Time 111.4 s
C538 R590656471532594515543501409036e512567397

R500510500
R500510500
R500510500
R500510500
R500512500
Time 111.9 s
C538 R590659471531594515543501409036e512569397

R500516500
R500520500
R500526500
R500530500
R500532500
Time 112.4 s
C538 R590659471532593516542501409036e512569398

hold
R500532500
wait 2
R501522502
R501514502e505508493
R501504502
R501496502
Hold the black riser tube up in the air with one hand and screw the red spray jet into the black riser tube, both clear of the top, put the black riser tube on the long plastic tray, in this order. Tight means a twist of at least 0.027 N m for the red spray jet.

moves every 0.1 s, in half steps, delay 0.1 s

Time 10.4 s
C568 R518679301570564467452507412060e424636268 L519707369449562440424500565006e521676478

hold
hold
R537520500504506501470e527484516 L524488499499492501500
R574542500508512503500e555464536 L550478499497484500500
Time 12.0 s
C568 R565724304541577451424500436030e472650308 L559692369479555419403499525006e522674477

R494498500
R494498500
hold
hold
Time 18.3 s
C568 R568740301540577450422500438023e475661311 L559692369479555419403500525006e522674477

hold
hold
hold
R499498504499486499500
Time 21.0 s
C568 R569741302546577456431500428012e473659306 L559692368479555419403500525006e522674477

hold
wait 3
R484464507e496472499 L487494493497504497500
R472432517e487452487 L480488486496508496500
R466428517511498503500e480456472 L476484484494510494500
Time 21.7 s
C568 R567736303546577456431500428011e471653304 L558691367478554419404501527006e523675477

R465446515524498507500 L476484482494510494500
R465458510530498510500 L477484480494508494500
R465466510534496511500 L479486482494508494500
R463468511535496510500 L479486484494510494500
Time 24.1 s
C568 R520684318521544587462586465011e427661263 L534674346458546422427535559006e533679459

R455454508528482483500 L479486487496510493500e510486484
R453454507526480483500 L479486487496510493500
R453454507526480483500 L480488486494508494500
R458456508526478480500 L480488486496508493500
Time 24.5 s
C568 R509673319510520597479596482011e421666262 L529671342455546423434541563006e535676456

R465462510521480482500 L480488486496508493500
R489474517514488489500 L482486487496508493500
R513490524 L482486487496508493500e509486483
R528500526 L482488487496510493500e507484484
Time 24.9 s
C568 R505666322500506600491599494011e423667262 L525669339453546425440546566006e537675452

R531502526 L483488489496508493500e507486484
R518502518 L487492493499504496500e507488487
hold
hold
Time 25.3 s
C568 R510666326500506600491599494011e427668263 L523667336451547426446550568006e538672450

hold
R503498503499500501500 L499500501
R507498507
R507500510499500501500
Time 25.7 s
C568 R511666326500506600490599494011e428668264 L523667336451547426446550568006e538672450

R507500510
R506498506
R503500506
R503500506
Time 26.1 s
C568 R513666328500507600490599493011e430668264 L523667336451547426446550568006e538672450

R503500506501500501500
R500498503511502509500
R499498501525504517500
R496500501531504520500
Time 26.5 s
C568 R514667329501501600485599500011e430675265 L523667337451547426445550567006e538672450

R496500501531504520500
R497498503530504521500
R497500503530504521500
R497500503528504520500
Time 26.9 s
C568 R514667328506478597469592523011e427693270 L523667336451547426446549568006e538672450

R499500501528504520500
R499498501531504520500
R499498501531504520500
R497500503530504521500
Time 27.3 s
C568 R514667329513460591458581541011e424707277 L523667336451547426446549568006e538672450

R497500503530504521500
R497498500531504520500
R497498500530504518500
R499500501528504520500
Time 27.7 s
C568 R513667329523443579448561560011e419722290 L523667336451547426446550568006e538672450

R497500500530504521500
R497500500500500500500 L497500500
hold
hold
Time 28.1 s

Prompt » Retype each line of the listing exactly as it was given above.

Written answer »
Time 111.4 s
C538 R590656471532594515543501409036e512567397

R500510500
R500510500
R500510500
R500510500
R500512500
Time 111.9 s
C538 R590659471531594515543501409036e512569397

R500516500
R500520500
R500526500
R500530500
R500532500
Time 112.4 s
C538 R590659471532593516542501409036e512569398

hold
R500532500
wait 2
R501522502
R501514502e505508493
R501504502
R501496502
Hold the black riser tube up in the air with one hand and screw the red spray jet into the black riser tube, both clear of the top, put the black riser tube on the long plastic tray, in this order. Tight means a twist of at least 0.027 N m for the red spray jet.

moves every 0.1 s, in half steps, delay 0.1 s

Time 10.4 s
C568 R518679301570564467452507412060e424636268 L519707369449562440424500565006e521676478

hold
hold
R537520500504506501470e527484516 L524488499499492501500
R574542500508512503500e555464536 L550478499497484500500
Time 12.0 s
C568 R565724304541577451424500436030e472650308 L559692369479555419403499525006e522674477

R494498500
R494498500
hold
hold
Time 18.3 s
C568 R568740301540577450422500438023e475661311 L559692369479555419403500525006e522674477

hold
hold
hold
R499498504499486499500
Time 21.0 s
C568 R569741302546577456431500428012e473659306 L559692368479555419403500525006e522674477

hold
wait 3
R484464507e496472499 L487494493497504497500
R472432517e487452487 L480488486496508496500
R466428517511498503500e480456472 L476484484494510494500
Time 21.7 s
C568 R567736303546577456431500428011e471653304 L558691367478554419404501527006e523675477

R465446515524498507500 L476484482494510494500
R465458510530498510500 L477484480494508494500
R465466510534496511500 L479486482494508494500
R463468511535496510500 L479486484494510494500
Time 24.1 s
C568 R520684318521544587462586465011e427661263 L534674346458546422427535559006e533679459

R455454508528482483500 L479486487496510493500e510486484
R453454507526480483500 L479486487496510493500
R453454507526480483500 L480488486494508494500
R458456508526478480500 L480488486496508493500
Time 24.5 s
C568 R509673319510520597479596482011e421666262 L529671342455546423434541563006e535676456

R465462510521480482500 L480488486496508493500
R489474517514488489500 L482486487496508493500
R513490524 L482486487496508493500e509486483
R528500526 L482488487496510493500e507484484
Time 24.9 s
C568 R505666322500506600491599494011e423667262 L525669339453546425440546566006e537675452

R531502526 L483488489496508493500e507486484
R518502518 L487492493499504496500e507488487
hold
hold
Time 25.3 s
C568 R510666326500506600491599494011e427668263 L523667336451547426446550568006e538672450

hold
R503498503499500501500 L499500501
R507498507
R507500510499500501500
Time 25.7 s
C568 R511666326500506600490599494011e428668264 L523667336451547426446550568006e538672450

R507500510
R506498506
R503500506
R503500506
Time 26.1 s
C568 R513666328500507600490599493011e430668264 L523667336451547426446550568006e538672450

R503500506501500501500
R500498503511502509500
R499498501525504517500
R496500501531504520500
Time 26.5 s
C568 R514667329501501600485599500011e430675265 L523667337451547426445550567006e538672450

R496500501531504520500
R497498503530504521500
R497500503530504521500
R497500503528504520500
Time 26.9 s
C568 R514667328506478597469592523011e427693270 L523667336451547426446549568006e538672450

R499500501528504520500
R499498501531504520500
R499498501531504520500
R497500503530504521500
Time 27.3 s
C568 R514667329513460591458581541011e424707277 L523667336451547426446549568006e538672450

R497500503530504521500
R497498500531504520500
R497498500530504518500
R499500501528504520500
Time 27.7 s
C568 R513667329523443579448561560011e419722290 L523667336451547426446550568006e538672450

R497500500530504521500
R497500500500500500500 L497500500
hold
hold
Time 28.1 s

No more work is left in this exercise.